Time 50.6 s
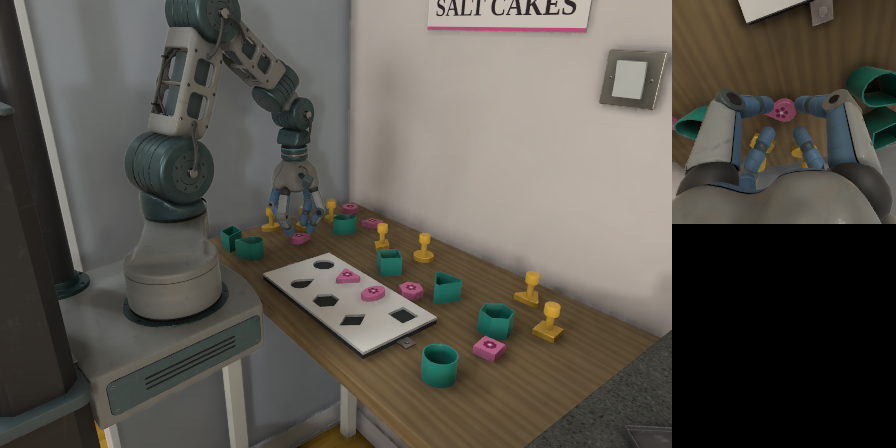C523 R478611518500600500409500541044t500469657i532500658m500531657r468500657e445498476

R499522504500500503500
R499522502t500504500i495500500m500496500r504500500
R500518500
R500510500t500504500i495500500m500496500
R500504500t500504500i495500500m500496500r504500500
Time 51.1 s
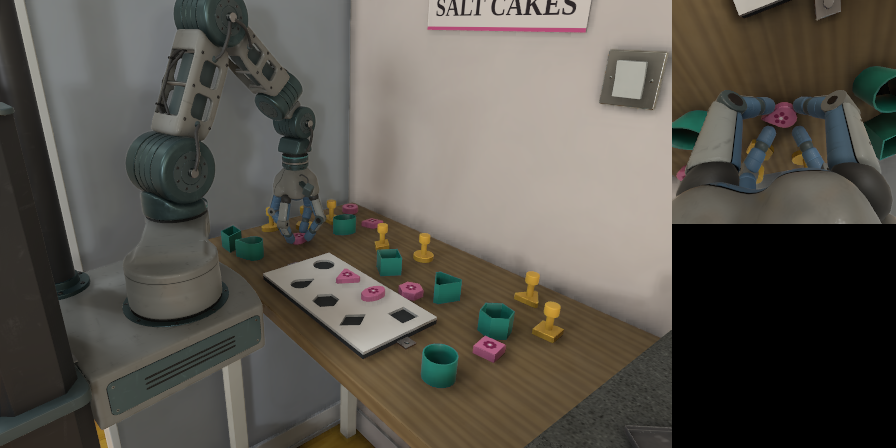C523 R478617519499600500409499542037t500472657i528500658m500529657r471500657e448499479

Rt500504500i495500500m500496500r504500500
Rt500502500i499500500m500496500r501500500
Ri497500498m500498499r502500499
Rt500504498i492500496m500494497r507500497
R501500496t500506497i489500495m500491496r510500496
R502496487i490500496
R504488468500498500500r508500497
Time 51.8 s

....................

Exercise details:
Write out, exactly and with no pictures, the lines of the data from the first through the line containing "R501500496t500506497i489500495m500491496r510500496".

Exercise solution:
Time 50.6 s
C523 R478611518500600500409500541044t500469657i532500658m500531657r468500657e445498476

R499522504500500503500
R499522502t500504500i495500500m500496500r504500500
R500518500
R500510500t500504500i495500500m500496500
R500504500t500504500i495500500m500496500r504500500
Time 51.1 s
C523 R478617519499600500409499542037t500472657i528500658m500529657r471500657e448499479

Rt500504500i495500500m500496500r504500500
Rt500502500i499500500m500496500r501500500
Ri497500498m500498499r502500499
Rt500504498i492500496m500494497r507500497
R501500496t500506497i489500495m500491496r510500496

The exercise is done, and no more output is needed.